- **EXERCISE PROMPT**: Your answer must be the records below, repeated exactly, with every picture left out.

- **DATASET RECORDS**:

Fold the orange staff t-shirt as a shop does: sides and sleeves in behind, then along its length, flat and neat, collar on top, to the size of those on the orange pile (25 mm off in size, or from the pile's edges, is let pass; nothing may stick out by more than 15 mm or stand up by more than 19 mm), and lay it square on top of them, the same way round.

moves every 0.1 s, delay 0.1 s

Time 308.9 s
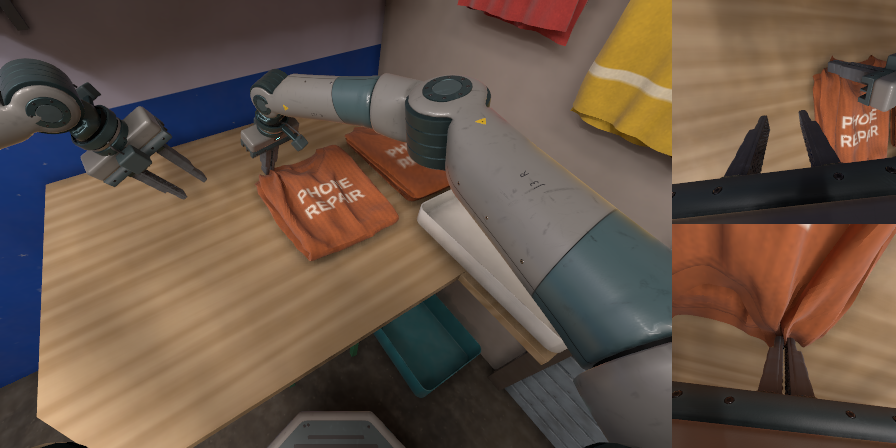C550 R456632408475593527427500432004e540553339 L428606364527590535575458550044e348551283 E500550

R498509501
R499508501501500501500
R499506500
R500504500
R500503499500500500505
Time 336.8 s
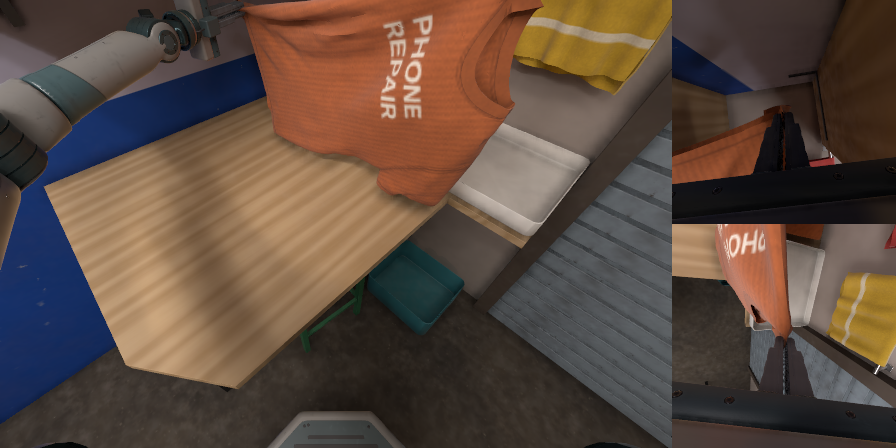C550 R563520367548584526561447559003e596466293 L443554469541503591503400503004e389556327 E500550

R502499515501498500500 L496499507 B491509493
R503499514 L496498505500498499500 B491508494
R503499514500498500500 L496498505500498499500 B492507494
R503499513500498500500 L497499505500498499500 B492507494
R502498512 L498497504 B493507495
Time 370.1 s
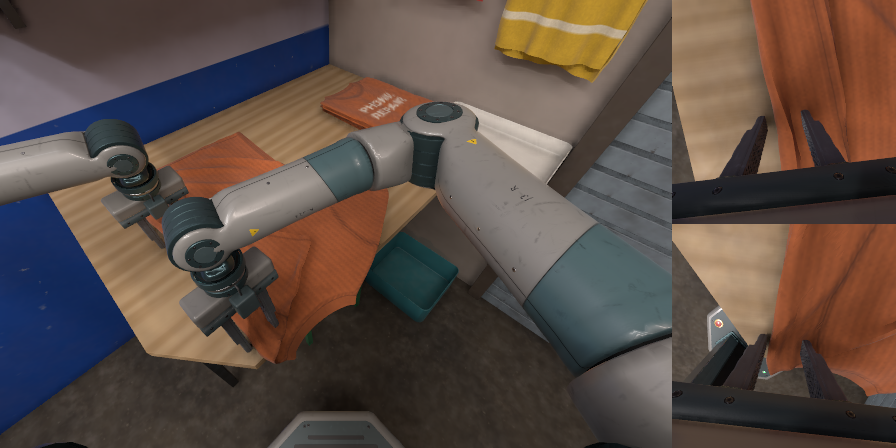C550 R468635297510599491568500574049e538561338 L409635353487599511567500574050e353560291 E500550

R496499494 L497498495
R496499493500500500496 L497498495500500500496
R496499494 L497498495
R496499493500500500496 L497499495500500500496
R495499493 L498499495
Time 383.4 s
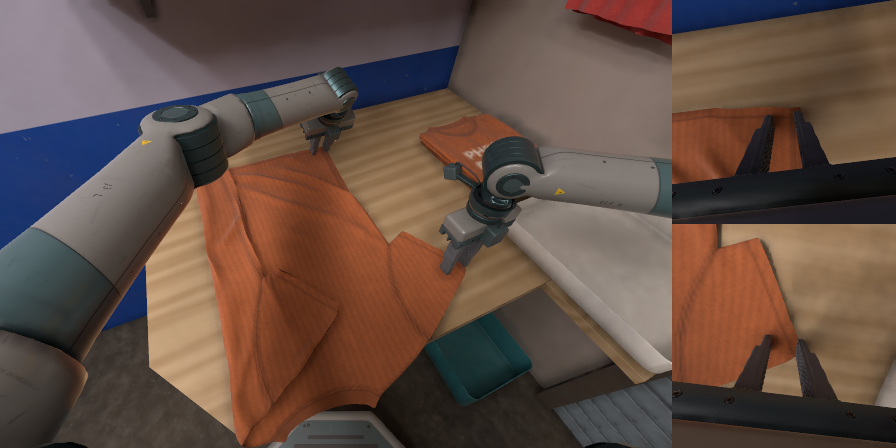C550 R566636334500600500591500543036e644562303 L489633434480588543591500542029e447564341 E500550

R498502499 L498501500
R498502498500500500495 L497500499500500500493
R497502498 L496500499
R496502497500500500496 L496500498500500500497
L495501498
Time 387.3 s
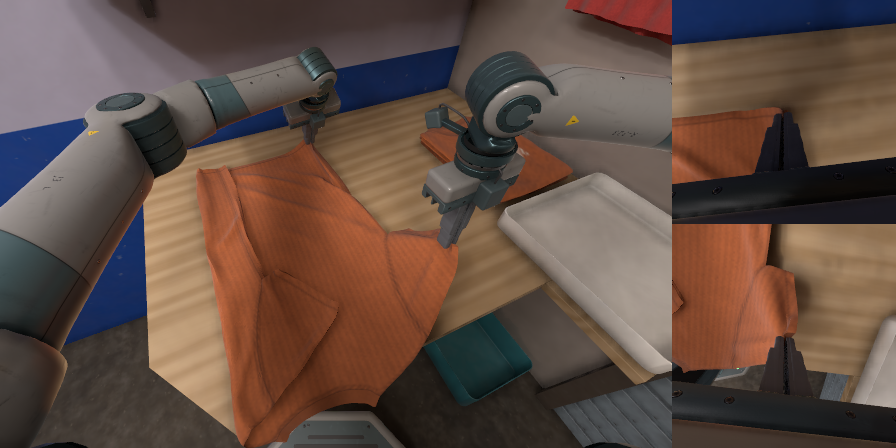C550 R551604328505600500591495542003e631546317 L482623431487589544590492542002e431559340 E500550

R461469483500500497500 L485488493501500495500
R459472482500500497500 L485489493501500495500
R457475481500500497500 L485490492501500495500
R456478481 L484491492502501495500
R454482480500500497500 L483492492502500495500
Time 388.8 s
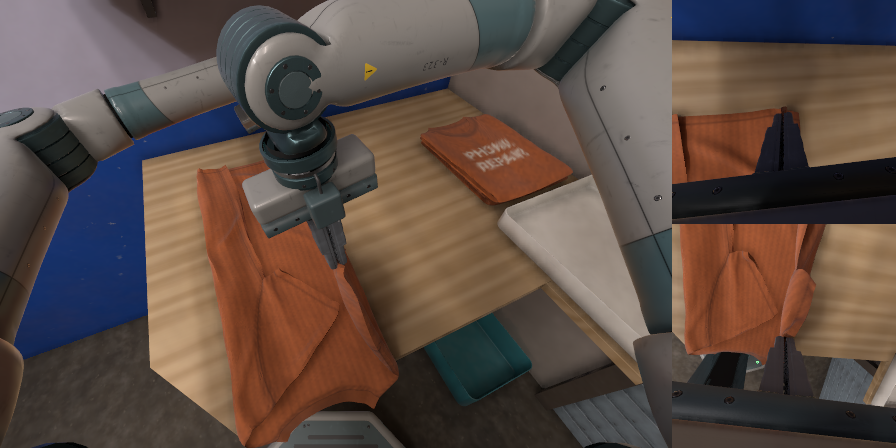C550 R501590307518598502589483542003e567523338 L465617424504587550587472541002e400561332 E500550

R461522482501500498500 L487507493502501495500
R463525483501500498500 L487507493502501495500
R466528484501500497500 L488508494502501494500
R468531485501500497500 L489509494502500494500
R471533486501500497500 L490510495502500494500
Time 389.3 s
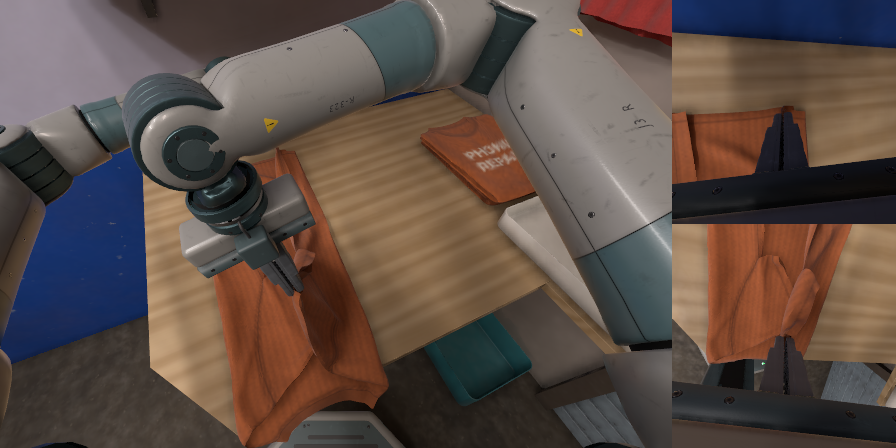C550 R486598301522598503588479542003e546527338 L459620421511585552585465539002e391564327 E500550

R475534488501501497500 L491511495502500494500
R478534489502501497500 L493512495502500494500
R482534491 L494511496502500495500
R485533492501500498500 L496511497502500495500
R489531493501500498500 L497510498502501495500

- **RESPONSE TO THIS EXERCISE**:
Fold the orange staff t-shirt as a shop does: sides and sleeves in behind, then along its length, flat and neat, collar on top, to the size of those on the orange pile (25 mm off in size, or from the pile's edges, is let pass; nothing may stick out by more than 15 mm or stand up by more than 19 mm), and lay it square on top of them, the same way round.

moves every 0.1 s, delay 0.1 s

Time 308.9 s
C550 R456632408475593527427500432004e540553339 L428606364527590535575458550044e348551283 E500550

R498509501
R499508501501500501500
R499506500
R500504500
R500503499500500500505
Time 336.8 s
C550 R563520367548584526561447559003e596466293 L443554469541503591503400503004e389556327 E500550

R502499515501498500500 L496499507 B491509493
R503499514 L496498505500498499500 B491508494
R503499514500498500500 L496498505500498499500 B492507494
R503499513500498500500 L497499505500498499500 B492507494
R502498512 L498497504 B493507495
Time 370.1 s
C550 R468635297510599491568500574049e538561338 L409635353487599511567500574050e353560291 E500550

R496499494 L497498495
R496499493500500500496 L497498495500500500496
R496499494 L497498495
R496499493500500500496 L497499495500500500496
R495499493 L498499495
Time 383.4 s
C550 R566636334500600500591500543036e644562303 L489633434480588543591500542029e447564341 E500550

R498502499 L498501500
R498502498500500500495 L497500499500500500493
R497502498 L496500499
R496502497500500500496 L496500498500500500497
L495501498
Time 387.3 s
C550 R551604328505600500591495542003e631546317 L482623431487589544590492542002e431559340 E500550

R461469483500500497500 L485488493501500495500
R459472482500500497500 L485489493501500495500
R457475481500500497500 L485490492501500495500
R456478481 L484491492502501495500
R454482480500500497500 L483492492502500495500
Time 388.8 s
C550 R501590307518598502589483542003e567523338 L465617424504587550587472541002e400561332 E500550

R461522482501500498500 L487507493502501495500
R463525483501500498500 L487507493502501495500
R466528484501500497500 L488508494502501494500
R468531485501500497500 L489509494502500494500
R471533486501500497500 L490510495502500494500
Time 389.3 s
C550 R486598301522598503588479542003e546527338 L459620421511585552585465539002e391564327 E500550

R475534488501501497500 L491511495502500494500
R478534489502501497500 L493512495502500494500
R482534491 L494511496502500495500
R485533492501500498500 L496511497502500495500
R489531493501500498500 L497510498502501495500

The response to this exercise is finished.